ZeroHedge reports, “US equity futures rebounded from yesterday’s late-day selloff when a collapsing yield curve sent recessionary/policy-error shockwaves across market, as investors pointed to solid earnings to indicate that a slowdown is nowhere near. Nasdaq 100 futures led gains among other key U.S. gauges after setting an intraday record on Wednesday. Dow Jones and S&P 500 futures gained too. The 10-year Treasury rate was flat, while the two-year yield added five basis points. Oil was lower and the dollar was steady, while Bitcoin rebounded after the liquidity-draining Shiba Ina meltup finally cracked overnight.”
NDX futures made an overnight high at 15702.00 before easing down, leaving yesterday’s high as the Master Cycle top.
Charles Hugh Smith remarks, “While Corporate America is focusing on preserving its precious profits, its customers and workforce are rebelling by walking away.
We all see shrinkflation on a daily basis: the 16 ounce container is now 13 ounces, the breakfast cereal box is now so narrow it topples over, and so on.
More subtly, the quality of ingredients is also diminishing: sharp-eyed consumers note that salt, sugar and “artificial flavors” are increasingly used to mask the decline of quality as producers scrape the bottom of the barrel to eke out a profit.
A recent NPR article proposes another form of untracked inflation: Skimpflation, the decline of services as prices march higher.
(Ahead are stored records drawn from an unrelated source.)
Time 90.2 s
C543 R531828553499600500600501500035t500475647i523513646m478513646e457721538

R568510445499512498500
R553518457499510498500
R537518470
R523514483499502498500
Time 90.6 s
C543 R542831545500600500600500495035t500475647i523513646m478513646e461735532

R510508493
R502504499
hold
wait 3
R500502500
Meet Skimpflation: A Reason Inflation Is Worse Than The Government Says It Is (via C.A.).”
VIX futures consolidated at the upper range of yesterday’s highs and lows. A buy signal may be generated at the confluence of the mid-Cycle resistance at the 50-day Moving Average at 18.97. Hedge funds are buying protection despite the high elevaion of stocks.
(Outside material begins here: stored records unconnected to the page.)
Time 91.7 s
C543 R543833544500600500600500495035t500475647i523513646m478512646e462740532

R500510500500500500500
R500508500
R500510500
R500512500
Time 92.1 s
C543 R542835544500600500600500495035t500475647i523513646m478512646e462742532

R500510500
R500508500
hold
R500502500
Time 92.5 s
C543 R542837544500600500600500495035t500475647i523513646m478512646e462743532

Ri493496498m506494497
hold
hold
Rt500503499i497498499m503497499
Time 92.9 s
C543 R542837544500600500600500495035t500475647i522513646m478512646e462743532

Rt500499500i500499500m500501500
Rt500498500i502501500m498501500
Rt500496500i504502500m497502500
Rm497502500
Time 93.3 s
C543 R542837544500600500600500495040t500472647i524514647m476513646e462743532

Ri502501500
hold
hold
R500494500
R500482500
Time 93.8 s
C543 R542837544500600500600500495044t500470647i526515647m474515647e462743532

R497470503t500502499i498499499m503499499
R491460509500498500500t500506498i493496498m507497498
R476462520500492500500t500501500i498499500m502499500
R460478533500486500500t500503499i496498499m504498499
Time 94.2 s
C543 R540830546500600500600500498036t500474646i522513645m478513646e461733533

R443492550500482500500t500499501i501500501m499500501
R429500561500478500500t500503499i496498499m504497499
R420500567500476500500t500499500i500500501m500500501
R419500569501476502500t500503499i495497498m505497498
The NYSE Hi-Lo index closed at 43.00 yesterday, beneath the 50-day Moving Averagae at 69.18. We await a decline beneath 0.00 to produce a sell signal in equities.
TNX began its first day of stength by rebounding from yesterday’s Trading Cycle low. However, there may be antoehr short squeeze at today’s 7-year note auction. This market is getting shook up by sudden reversals. Who or what is generaing these short squeezes in highly suspect, as there is a larger than usual treasury note auction today.
USD futures declined benath Intermediate-term support at 93.64 this morning, possibly touching the 50-day Moving Average at 93.35. Once this move is accomplished, we may see strength return as it is due for a Master Cycle high during the second week of November.